Coronavirus Vaccine:  In an interim report of an early phase clinical trial, the coronavirus vaccine candidate developed by the pharmaceutical giant Pfizer in association with the German biotech company BioNTech has produced a "robust" immune response in healthy adults aged 18-55 years.


What does the study reveal?

The study published in the journal Nature noted BNT162b1 is an RNA vaccine demonstrated an immune response by mimicking the mRNA molecule used by the novel coronavirus SARS-CoV-2 to construct its infectious proteins.

Basically, the vaccine candidate delivered intramuscularly has enabled human cells to produce proteins part of the SARS-CoV-2 receptor-binding domain, against which the immune system is trained to produce antibodies, as per the PTI report.

Such vaccines are typically found to be safe and led to the rapid development of vaccines against SARS-CoV-2, as per the researchers.

It remains one of several RNA vaccine candidates being studied in parallel for selection to advance to a trial of their safety and efficacy.

As per the researchers, the vaccine demonstrated a "robust immune response" in participants, which increased with dose level, and with a second shot.

In the trial, antibodies against SARS-CoV-2 were present 21 days after a single vaccination at all dose levels. Not just this, there was a substantial increase in SARS-CoV-2-neutralising antibodies seven days after the second 10-g or 30-g dose were administered.

It noted that the immune response was much stronger in the 30-g group than in the 10-g group. However, the scientists didn’t notice any major difference in immune response between the 30-g and 100-g groups after one dose, and as participants who received the 100-g dose also experienced greater side effects, they did not receive a second dose.

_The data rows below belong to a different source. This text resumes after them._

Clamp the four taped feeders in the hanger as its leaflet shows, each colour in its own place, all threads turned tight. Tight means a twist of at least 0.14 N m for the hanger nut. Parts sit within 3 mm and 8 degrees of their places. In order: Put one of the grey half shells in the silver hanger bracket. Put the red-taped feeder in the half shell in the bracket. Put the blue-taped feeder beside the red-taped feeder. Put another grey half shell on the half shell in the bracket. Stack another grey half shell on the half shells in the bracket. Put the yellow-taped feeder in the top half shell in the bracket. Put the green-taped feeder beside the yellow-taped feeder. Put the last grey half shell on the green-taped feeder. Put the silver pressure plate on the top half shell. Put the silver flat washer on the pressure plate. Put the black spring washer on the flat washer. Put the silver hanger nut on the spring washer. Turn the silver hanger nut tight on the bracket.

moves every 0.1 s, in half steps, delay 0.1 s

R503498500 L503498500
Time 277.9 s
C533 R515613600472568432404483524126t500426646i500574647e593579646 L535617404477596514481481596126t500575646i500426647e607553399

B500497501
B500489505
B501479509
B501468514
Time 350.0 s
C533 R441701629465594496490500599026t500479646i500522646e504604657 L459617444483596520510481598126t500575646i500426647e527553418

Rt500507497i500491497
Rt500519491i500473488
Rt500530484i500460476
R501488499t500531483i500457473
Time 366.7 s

The good news is that participants' levels of neutralising antibodies were 1.9 to 4.6 times higher than those in patients recovering from SARS-CoV-2 infection.

What has been examined so far in the trial?

In the ongoing phase of the half trial, the researchers have determined the safety, side effects, and safe dose of the vaccine candidate in 45 healthy adults (23 men and 22 non-pregnant women) aged 18-55 years. The participants were randomised to receive 10 micrograms (g), 30 g or 100 g of BNT162b1, or a placebo, the study noted.

On 21st day, the scientist said 10-g and 30-g groups also received a second dose

BNT162b1 have been well-tolerated, although some of them experienced mild to moderate side effects, which increased with dose level, in the seven days following vaccination. This included pain at the injection site, fatigue, headache, fever, and sleep disturbance.

Although this comparison provides a benchmark for evaluating the vaccine-elicited immune response and the vaccine's potential to provide protection, the researchers believe phase 3 trials are needed to determine the efficacy of BNT162b1.

They said the study is also enrolling adults aged 65-85 years, adding that later phases would prioritise the enrolment of more-diverse populations.